Gov’t, president using all state means to suppress media: Kılıçdaroğlu
Serkan Demirtaş - ANKARA/HATAY
AA PhotoPresident Recep Tayyip Erdoğan and the government are using all state means to put pressure on the media, the head of Turkey’s main opposition party has said, describing this oppression as having three main legs: The judiciary, the Finance Ministry, and calls to boycott dissident newspapers.
“There is no press freedom in Turkey. There is an intense pressure put on the media by both the president and the government. They impose this pressure through the judiciary, which sentences journalists one-by-one to imprisonment. The second means is to use the Finance Ministry, which issues fines for media institutions. The third means is to make calls on the readers to boycott certain newspapers. They therefore keep the media under three-way pressure,” Republican People’s Party (CHP) leader Kemal Kılıçdaroğlu told the Hürriyet Daily News on June 4 during his campaign stop in Hatay, a province on the Syrian border.
“How can you instruct people not to buy certain newspapers? Who are you?” said Kılıçdaroğlu, referring to the strong-worded criticisms of Erdoğan and senior government officials against media groups whose coverage they disliked. “This pressure is not imposed through a single channel but through all channels and using all state means.”
Turkey’s place in the global indexes of free press has been in constant decline in recent years, with more journalists facing severe judicial processes on charges of insulting the president or of reporting issues deemed to violate the principle of state secrecy. Turkey’s leaders frequently lash out at prominent international media institutions like the New York Times, CNN and the BBC while slamming international organizations for trying to weaken Turkey when they raise their concerns over undemocratic developments in the country.
‘AKP wants to break ties with EU’
Drawing attention to the fact that restrictions on freedom of expression, as well as other fundamental freedoms and rights, have a negative effect on Turkey-EU relations, Kılıçdaroğlu called on European leaders to be aware of the ruling party’s “real intentions.”
“The EU should not freeze negotiations with Turkey. On the contrary, it should even make concessions toward Turkey if necessary, because the purpose of the AKP is not to make Turkey a member of the EU, but to detach from it. This is very dangerous. It’s doing everything it can to break away from the EU, although it tries to appear as if it’s pro-EU. The EU does not accept pressure on the media, but the AKP imposes pressure on it. An independent judiciary and the principle of separation of powers are fundamental values of the EU but the government violates all of them. All the values that the EU cares about like democracy, freedom, and justice are being eliminated by the government,” he said.

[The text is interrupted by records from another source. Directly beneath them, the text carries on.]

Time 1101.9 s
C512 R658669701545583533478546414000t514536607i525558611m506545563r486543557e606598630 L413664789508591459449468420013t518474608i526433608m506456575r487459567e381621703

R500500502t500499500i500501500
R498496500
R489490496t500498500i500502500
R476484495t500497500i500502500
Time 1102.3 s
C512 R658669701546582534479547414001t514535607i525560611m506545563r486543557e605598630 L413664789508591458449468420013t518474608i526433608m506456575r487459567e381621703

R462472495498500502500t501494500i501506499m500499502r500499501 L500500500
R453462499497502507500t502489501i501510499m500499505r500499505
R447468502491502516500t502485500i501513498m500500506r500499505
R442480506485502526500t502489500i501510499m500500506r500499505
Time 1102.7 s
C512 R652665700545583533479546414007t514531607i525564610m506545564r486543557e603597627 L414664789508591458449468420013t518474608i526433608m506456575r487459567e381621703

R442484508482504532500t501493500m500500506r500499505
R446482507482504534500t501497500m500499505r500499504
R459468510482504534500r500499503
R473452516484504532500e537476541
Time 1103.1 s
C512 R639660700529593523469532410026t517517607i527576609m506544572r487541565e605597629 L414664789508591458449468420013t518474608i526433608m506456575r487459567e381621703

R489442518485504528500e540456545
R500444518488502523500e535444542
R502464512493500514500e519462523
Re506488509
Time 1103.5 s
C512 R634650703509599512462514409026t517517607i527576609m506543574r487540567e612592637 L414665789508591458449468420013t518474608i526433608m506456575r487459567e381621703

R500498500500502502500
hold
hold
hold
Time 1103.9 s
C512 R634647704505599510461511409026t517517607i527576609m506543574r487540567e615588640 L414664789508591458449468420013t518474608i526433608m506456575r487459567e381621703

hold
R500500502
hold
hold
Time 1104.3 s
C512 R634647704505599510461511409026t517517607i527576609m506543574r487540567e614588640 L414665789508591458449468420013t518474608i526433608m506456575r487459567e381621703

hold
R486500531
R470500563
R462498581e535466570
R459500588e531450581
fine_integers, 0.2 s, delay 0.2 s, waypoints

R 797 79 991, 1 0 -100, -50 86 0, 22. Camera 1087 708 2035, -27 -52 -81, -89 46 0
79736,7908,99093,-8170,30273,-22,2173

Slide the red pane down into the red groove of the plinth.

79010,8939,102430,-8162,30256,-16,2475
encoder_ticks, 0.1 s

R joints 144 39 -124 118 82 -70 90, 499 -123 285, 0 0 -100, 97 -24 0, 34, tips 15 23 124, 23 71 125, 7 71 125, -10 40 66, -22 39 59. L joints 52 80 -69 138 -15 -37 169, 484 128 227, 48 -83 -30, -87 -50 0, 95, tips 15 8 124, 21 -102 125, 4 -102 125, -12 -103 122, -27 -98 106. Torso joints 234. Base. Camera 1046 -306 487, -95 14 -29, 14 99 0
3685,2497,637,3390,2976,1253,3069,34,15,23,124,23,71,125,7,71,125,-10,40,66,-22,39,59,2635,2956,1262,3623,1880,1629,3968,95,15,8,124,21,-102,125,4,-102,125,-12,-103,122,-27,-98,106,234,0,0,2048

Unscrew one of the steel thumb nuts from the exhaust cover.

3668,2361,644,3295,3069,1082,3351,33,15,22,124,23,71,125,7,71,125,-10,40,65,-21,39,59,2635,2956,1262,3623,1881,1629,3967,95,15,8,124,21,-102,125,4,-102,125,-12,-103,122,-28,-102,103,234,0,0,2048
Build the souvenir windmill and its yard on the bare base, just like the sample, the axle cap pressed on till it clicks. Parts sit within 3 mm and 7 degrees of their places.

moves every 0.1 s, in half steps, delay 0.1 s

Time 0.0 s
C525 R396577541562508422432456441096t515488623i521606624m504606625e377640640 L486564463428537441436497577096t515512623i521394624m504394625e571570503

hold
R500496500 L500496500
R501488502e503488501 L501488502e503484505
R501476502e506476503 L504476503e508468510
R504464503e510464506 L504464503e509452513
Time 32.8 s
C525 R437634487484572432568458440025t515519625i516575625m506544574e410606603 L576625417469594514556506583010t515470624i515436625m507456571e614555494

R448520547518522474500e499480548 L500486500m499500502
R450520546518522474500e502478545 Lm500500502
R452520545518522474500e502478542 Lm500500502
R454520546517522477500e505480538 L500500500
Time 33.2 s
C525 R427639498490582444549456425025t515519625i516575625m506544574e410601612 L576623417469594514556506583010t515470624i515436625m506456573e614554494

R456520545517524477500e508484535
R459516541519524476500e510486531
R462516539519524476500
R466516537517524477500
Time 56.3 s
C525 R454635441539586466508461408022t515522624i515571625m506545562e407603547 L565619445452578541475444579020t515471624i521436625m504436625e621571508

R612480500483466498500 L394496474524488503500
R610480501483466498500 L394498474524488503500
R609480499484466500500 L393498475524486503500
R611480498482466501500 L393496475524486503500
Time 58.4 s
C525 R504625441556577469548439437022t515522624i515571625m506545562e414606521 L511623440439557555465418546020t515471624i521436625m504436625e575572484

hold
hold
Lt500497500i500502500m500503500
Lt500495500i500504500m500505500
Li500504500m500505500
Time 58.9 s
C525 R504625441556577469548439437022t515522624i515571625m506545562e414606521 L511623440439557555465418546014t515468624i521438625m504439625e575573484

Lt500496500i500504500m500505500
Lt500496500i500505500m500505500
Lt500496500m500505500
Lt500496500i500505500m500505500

The CHP leader also accused the Foreign Ministry and its officials of protecting the interests of the government at the expense of ignoring the interests of the state. “Instead of explaining Turkey, they are using the rhetoric of the government in their meetings with interlocutors. It’s very unfortunate that the bureaucracy of the Foreign Ministry has come to this point as well,” he said.
‘Turkey has the outlook of a pirate state’
Turkey’s deteriorating image is not limited to its poor democracy but also because of its controversial foreign policy, Kılıçdaroğlu also stressed, saying it was “caught red-handed” supplying weapons to radical Islamic militants in Syria.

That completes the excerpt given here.